There are a few things in life I wish I could have a big reset button that I could press and it would take me back to a certain point in my life so I could take a different direction, or make a different decision. Just like nintendo games back in the day. If you started off a game and made a bad move and missed out on scoring an extra life, you would just hit reset and start over, rather than play the rest of your game at some sort of disadvantage.
Now, I say that I want this button, and it would open up the whole idea about what one change in history would do to the rest of your existance, because of interactions with other people, etc. But I say I want that option, but interactions with others I would want to stay the same. I wouldn't change relationships I have had, and I would never do anything to change having William, but I sure wish I had a do-over for my education and career choice.
When I graduated high school I thought the direction in my life was to go to university, get a BSc then move on to dentistry. Come on! What was I thinking? I was in no way prepared for the reality that was Dalhousie University. I am sure as I progressed and aged I would have faired okay, but did I really want to scrape plaque from someone's mouth who never flosses? Really? Is it worth the money?
Being the 32 year old that I am now, I look back and wish that I had thought long and hard about the BEd program. Sure, at the time I was lacking some of the confidence I have now, well a lot of the confidence I have now.
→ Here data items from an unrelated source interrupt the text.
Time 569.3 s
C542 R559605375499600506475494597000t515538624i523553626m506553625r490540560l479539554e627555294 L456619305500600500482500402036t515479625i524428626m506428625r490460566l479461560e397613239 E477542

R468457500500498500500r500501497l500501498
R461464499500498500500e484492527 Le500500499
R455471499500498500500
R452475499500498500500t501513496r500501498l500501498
But I think I would make a great teacher. I would probably end up in a junior high or high school setting teaching science, math or french, but I would have liked it.
It would satisify part of my career that is missing, the desire to give something back in my work. It would also give me the flexibility of having summers and holidays off when William is on break from school. And I just think I would have a level of satisfaction that I don't currently have.
Every once in a while I play with the idea of becoming a teacher. In fact last night I bought a lotto ticket wishing I would win just $50,000. It would be enough to pay off my debt and support William and I for a while, so I could go back to school.
I know I am old and I should settle into a rythmn until retirement, but when I think about having 33ish years left I can't help but think it would be worth the switch at this point in my life. And I would be willing to work in any school. I know teachers in the past have feared certain areas of the city, because of the rough neighborhoods, but those would probably be the most rewarding years.
So if anyone has a do-over button... can I press it... just this once?